>> Business Contacts for African Importers
The positive business environment in Africa has already been noticed by the international community and investments into Africa have been flowing from various countries around the world. China, one of the fastest growing economies in the world, has already started making inroads into the African markets and established a special China-Africa Business Council recently. Trade between China and Africa has been registering an unprecedented growth and stands at approximately $50 billion. Trade analysyts expect this figure to reach a whopping $110 million by 2008.
More than 40 African countries have trade agreements with China and Chinese companies are engaged in a wide range of economic activities – a railway project in Nigeria, a Sheraton hotel in Algeria and a mobile telephone network in Tunisia – China is all over Africa now.
China’s growing involvement in Africa is necessitated by it’s growing need for natural resources, in particular for imported oil, of which 25 per cent now comes from Africa. As the world’s largest oil importer after the United States, China has oil interests in Sudan, Chad, Nigeria, Angola, and Gabon.
China National Petroleum Company has acquired a 40 per cent stake in one of Sudan’s major oil exploration project and Chinese workers built a 1,600 kilometre long pipeline in Sudan in just 11 months. In fact, China has been actively partnering with African governemnts to meet its rising demand for oil. The Chinese governemnt has also extended a soft loan of $2billion to Angola to secure a regular supply of 10,00 barels of oil per day.
China is also a major investor in the lucrative copper industry of Zambia and Congo. It is a major buyer of timber from Gabon, Cameroon and Mozambique. The Chinese also procure platinum, iron and coal from Africa to meet the rising demand of its booming industrial sector.

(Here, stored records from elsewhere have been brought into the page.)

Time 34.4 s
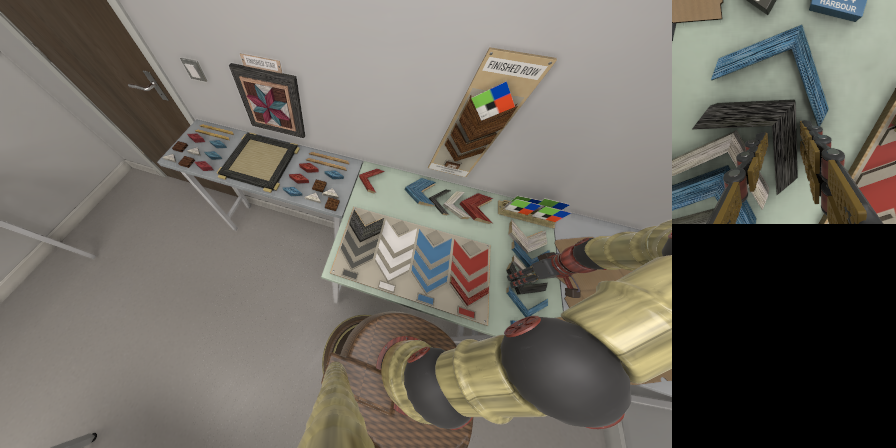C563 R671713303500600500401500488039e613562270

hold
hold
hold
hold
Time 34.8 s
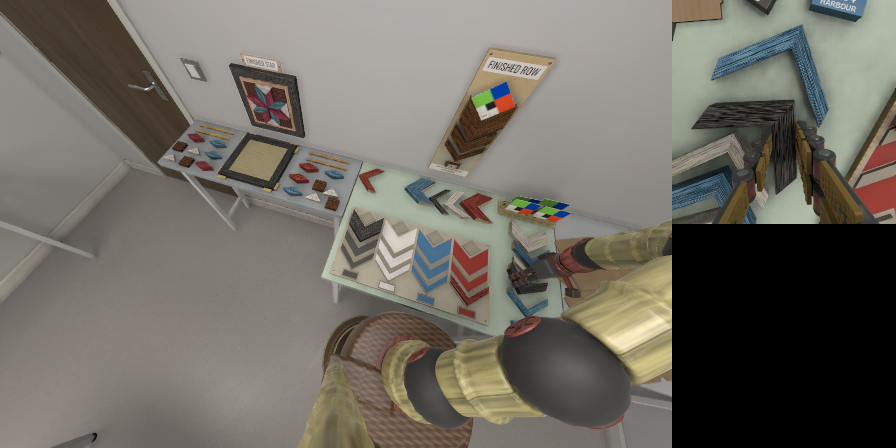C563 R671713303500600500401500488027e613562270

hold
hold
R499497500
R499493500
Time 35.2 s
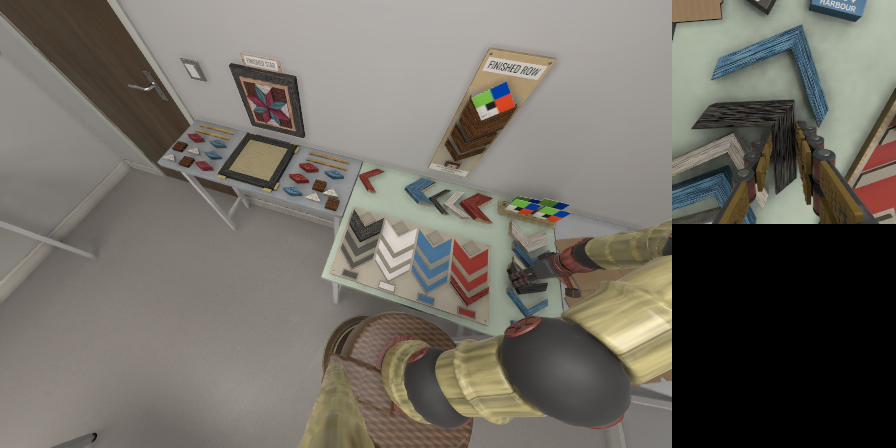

In Zimbabwe, China has reportedly finalised a deal to supply the African nation with fighter jets and other military goods worth $200 million. Trade and tourism ties between China and Zimbabwe have been flourishing in recent years. A growing number of Chinese citizens are now travelling to Zimbabwe to enjoy the many tourist attractions that the country of Robert Mugabe as to offer. The increased trade and tourism ties between Zimbabwe and China has resulted in the announcement of twice-weekly direct flights between Harare and Beijing. In fact, speculation is rife that most western farmers in Zimbabwe will eventually be replaced by Chinese investors eager to invest in Zimbawe’s ailing tobbaco farming industry. Chinese companies are also reportedly vying to gain a major share of Zimbabwe’s lucrative mineral extraction industry.
In Zambia, Chinese contractors have said to have won a contract worth $600 million to build a hydroelectric plant at Kague Gorge. Other Chinese construction companies are also reportedly working on lucrative contracts to build hotels, roads and bridges in Botswana and South Africa. High level delegations from China have been busy forging trade ties with various African countries and have bee touring countries like Nigeria, Gabon, Sudan, Kenya, Tanzania and Uganda.
On the other hand, exports from Africa to China have also been registering a healthy growth in recent years. South Africa’s exports to China have more than doubled in the last five years. Notable among these exports are raw materials needed to meet the rising demand for China’s manufacturing sector – commodities like coal and gold. Chinese companies have also been using African factories to stitch garments using Chinese raw materials and cloth for exports to the United States under the AGOA agreement that allows duty free imports from certian African countries into the US.
However, the main products China exports to Africa are machinery and electronics, textile and apparel, hi-tech product and finished goods, while imports from Africa concentrate on crude oil, iron ore, cotton, diamond and other natural resources and primary goods.
To further boost trade with Africa, China has declared to exempt import tariffs on certain commodities from 25 African countries so as to facilitate their entry into the Chinese market. These countries enjoy zero tariff treatment and the special preferential tariff rate, for exports of some 190 tariff lines of products to China, ranging from food, mineral product and textile, to machinery and electronics.